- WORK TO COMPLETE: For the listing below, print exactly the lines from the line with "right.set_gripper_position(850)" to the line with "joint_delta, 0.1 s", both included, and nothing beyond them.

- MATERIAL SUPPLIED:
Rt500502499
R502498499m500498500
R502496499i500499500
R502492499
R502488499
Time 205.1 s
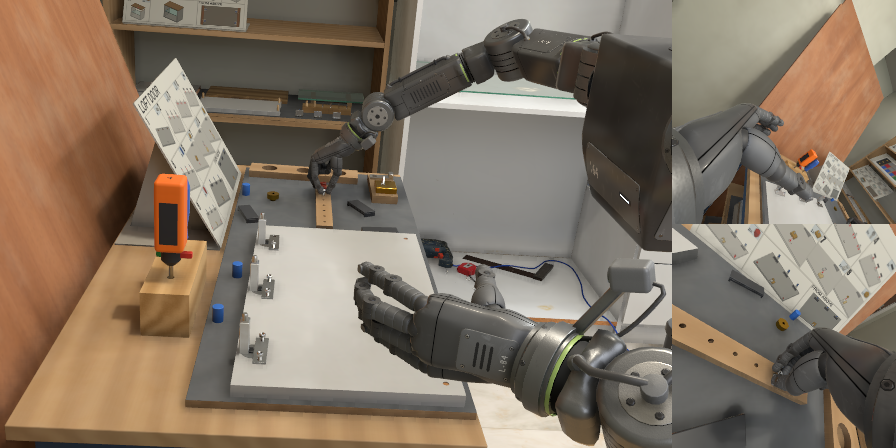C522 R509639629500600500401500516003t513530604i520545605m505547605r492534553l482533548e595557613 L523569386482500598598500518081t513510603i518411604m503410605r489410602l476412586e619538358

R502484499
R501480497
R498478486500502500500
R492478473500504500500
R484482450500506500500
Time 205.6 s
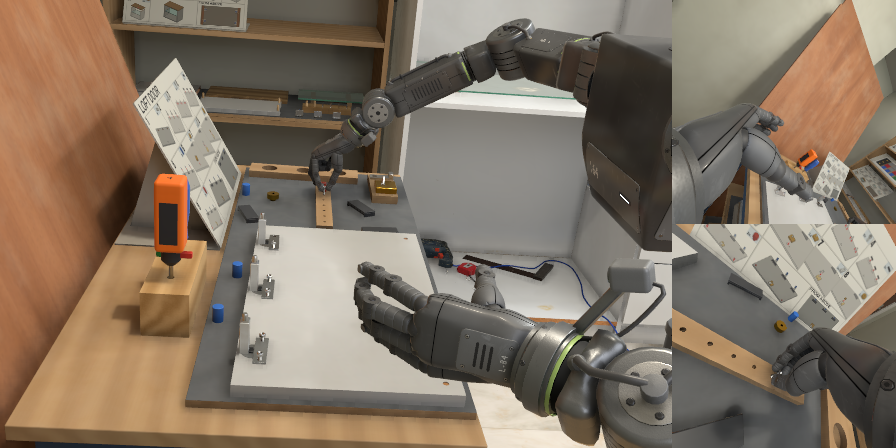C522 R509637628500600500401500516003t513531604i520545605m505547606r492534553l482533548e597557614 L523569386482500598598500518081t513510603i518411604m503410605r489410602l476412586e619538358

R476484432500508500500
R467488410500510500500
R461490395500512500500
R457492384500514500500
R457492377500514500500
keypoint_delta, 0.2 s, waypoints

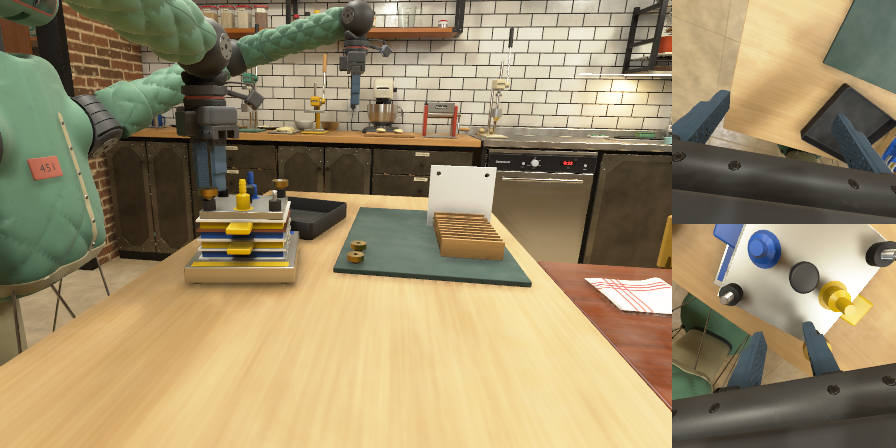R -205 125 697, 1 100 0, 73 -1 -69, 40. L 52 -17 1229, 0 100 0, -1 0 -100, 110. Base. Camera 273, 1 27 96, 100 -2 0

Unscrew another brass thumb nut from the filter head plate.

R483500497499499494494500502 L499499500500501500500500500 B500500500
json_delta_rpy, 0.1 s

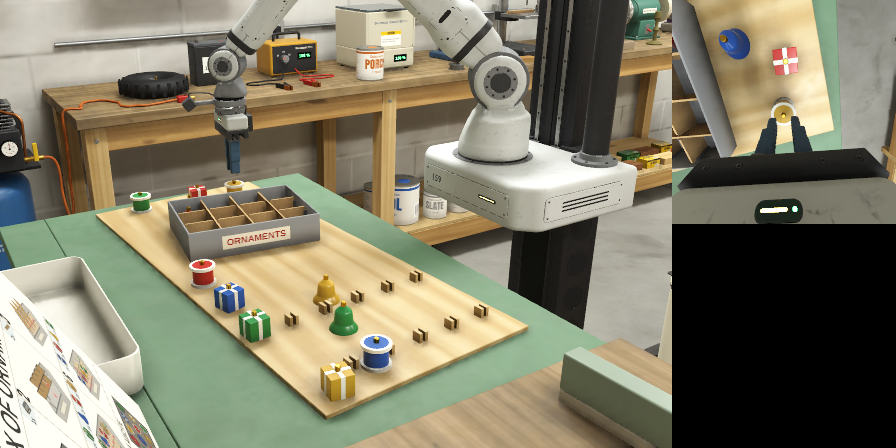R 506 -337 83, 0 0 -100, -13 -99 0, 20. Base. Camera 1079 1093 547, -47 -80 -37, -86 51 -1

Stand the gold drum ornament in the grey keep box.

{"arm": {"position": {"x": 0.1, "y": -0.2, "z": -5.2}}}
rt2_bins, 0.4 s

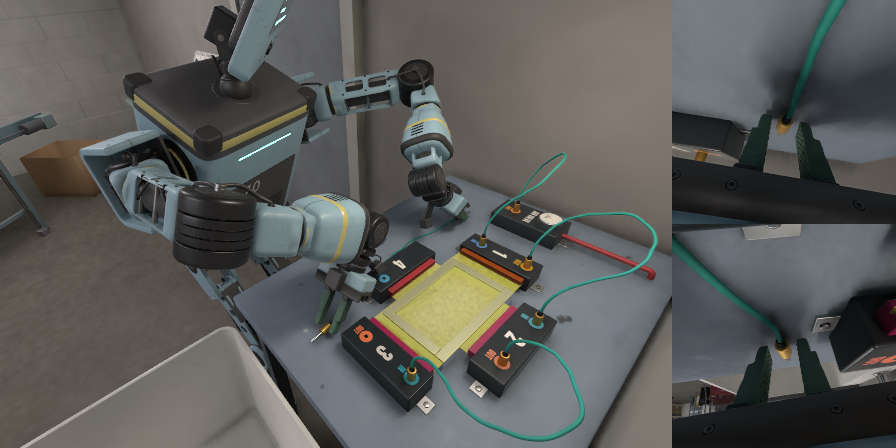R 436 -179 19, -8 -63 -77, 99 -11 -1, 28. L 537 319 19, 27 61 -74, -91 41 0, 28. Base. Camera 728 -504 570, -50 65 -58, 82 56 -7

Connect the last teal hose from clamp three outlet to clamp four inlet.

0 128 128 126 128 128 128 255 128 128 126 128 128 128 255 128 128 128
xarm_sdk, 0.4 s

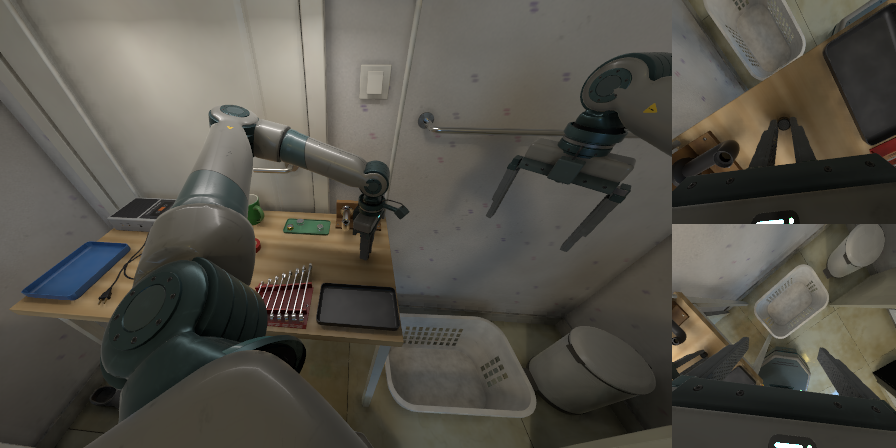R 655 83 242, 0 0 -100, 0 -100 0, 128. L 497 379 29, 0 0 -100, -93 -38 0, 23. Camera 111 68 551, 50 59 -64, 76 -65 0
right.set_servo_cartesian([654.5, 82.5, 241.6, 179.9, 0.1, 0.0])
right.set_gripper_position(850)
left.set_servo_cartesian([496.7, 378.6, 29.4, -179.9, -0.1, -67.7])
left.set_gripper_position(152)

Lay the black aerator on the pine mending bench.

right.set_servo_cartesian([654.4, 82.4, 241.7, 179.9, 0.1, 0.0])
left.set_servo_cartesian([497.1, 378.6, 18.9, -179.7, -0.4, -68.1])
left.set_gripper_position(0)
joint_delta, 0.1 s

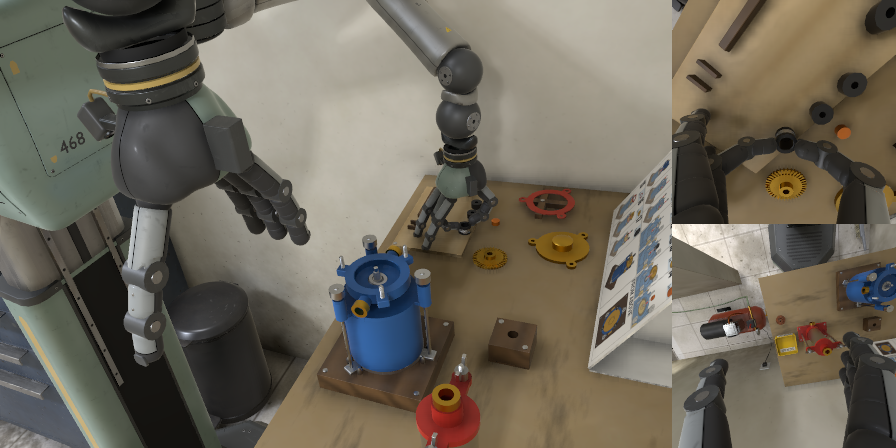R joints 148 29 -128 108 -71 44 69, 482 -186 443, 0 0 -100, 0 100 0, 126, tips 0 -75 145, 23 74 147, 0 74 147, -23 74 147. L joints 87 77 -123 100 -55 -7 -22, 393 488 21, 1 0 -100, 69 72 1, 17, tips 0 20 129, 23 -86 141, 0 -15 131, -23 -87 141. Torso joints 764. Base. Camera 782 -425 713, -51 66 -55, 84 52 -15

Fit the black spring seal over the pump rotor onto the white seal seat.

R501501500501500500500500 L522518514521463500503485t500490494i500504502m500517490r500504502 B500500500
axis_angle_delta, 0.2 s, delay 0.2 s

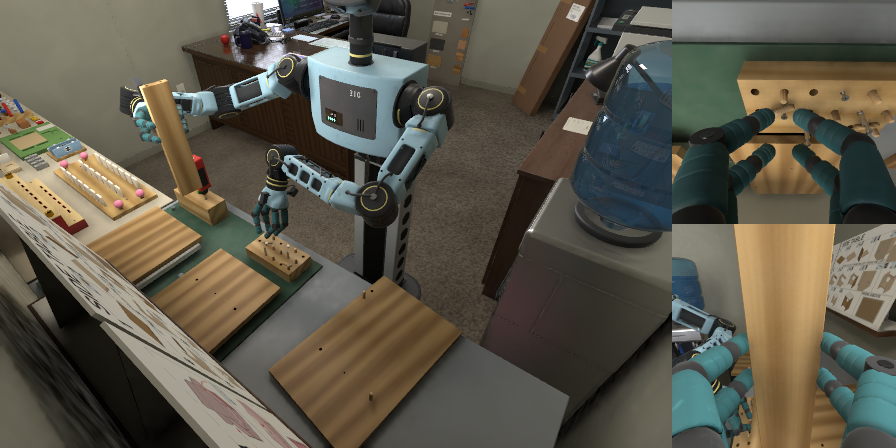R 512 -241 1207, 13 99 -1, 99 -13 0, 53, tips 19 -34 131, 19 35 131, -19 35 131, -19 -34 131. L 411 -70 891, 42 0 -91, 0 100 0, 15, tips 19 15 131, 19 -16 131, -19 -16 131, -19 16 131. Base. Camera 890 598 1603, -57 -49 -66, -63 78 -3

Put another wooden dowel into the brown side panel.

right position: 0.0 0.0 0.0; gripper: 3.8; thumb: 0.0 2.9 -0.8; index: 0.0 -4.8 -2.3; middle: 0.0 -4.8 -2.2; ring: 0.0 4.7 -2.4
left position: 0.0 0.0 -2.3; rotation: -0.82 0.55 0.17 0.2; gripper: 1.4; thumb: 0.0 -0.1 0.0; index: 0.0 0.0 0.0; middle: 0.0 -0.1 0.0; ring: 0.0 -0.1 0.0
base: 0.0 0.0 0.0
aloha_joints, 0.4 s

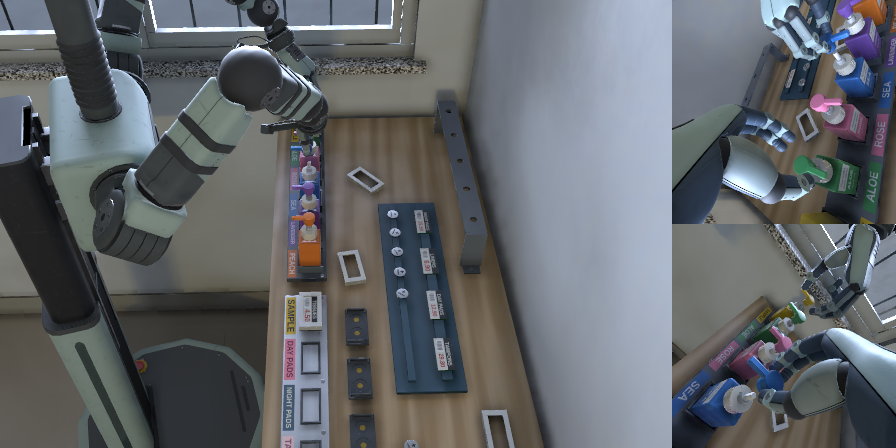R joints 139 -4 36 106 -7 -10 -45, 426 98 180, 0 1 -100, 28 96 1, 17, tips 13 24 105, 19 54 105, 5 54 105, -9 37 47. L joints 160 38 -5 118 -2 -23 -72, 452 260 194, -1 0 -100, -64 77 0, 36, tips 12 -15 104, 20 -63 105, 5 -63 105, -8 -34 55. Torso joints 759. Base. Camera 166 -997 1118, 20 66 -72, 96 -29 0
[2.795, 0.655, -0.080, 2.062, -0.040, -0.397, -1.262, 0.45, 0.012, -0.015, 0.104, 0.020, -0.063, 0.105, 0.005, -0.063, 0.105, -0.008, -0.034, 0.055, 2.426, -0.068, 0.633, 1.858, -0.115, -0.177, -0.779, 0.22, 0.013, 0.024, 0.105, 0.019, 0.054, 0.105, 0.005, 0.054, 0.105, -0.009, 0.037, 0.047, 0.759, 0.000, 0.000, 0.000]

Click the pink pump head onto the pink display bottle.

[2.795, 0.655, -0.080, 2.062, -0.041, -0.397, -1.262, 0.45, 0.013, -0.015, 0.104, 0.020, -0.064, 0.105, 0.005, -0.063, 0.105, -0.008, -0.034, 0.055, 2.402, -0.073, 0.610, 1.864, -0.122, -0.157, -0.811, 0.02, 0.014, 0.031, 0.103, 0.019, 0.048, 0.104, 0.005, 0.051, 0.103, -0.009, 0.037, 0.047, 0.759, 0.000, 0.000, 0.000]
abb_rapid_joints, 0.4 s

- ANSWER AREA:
right.set_gripper_position(850)
left.set_servo_cartesian([496.7, 378.6, 29.4, -179.9, -0.1, -67.7])
left.set_gripper_position(152)

Lay the black aerator on the pine mending bench.

right.set_servo_cartesian([654.4, 82.4, 241.7, 179.9, 0.1, 0.0])
left.set_servo_cartesian([497.1, 378.6, 18.9, -179.7, -0.4, -68.1])
left.set_gripper_position(0)
joint_delta, 0.1 s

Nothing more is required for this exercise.